Key Insights from JPMorgan’s Analysis:
- Retail investors have led most inflows into BTC and gold ETFs since late 2024.
- Institutional demand via CME futures remains limited, highlighting a retail-driven market.
- Bitcoin ETF inflows spiked early in 2025 but slowed by August, while gold ETF inflows increased.
- The gap between Bitcoin and gold investments has narrowed as capital shifts within the hedge trade.
- Gold’s recent rally has deepened Bitcoin’s relative undervaluation.
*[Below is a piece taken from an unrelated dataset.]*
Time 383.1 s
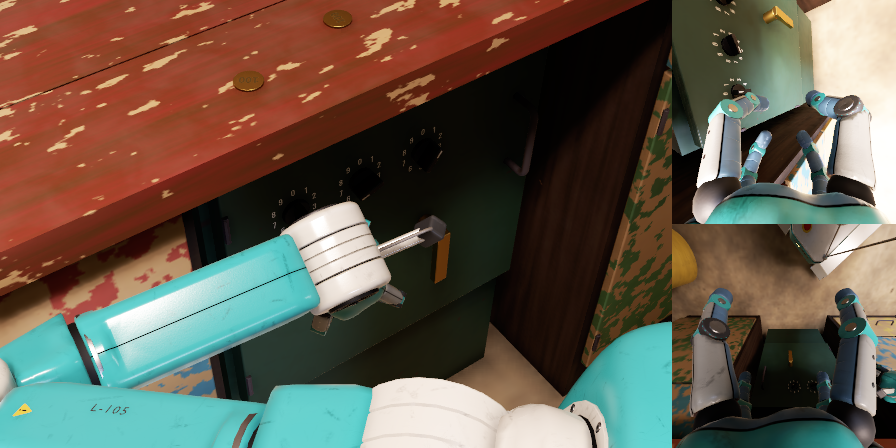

JPMorgan’s earlier projection in August placed Bitcoin’s year-end target at $126,000, but the latest revision reflects gold’s stronger performance and Bitcoin’s tighter correlation. The outlook adds to a broader wave of bullish forecasts, with several firms now predicting Bitcoin could reach as high as $200,000.
Can Bitcoin realistically hit $165K? Analysts weigh in
Milk Road Macro analysts pointed to Bitcoin’s historic correlation with gold, stating that “Bitcoin tends to follow gold three to four months down the line.”
The firm compared both gold/USD and BTC/USD patterns, observing that gold’s earlier breakout could foreshadow Bitcoin’s next leg up.

Gold price performance. Source: Milk Road Macro
In their analysis, Bitcoin appears to be replicating gold’s “rise, pause, and last-minute spike” formation. If the trend holds, Milk Road Macro predicts a 50% to 100% price rally, placing Bitcoin’s potential range between $160,000 and $220,000 by late 2025.

BTC price performance. Source: Milk Road Macro
Meanwhile, prominent trader Mister Crypto described the ongoing pattern as a “textbook bullish retest,” predicting a strong breakout soon.
At the time of writing, Bitcoin trades around $122,528, holding steady despite global macro uncertainty.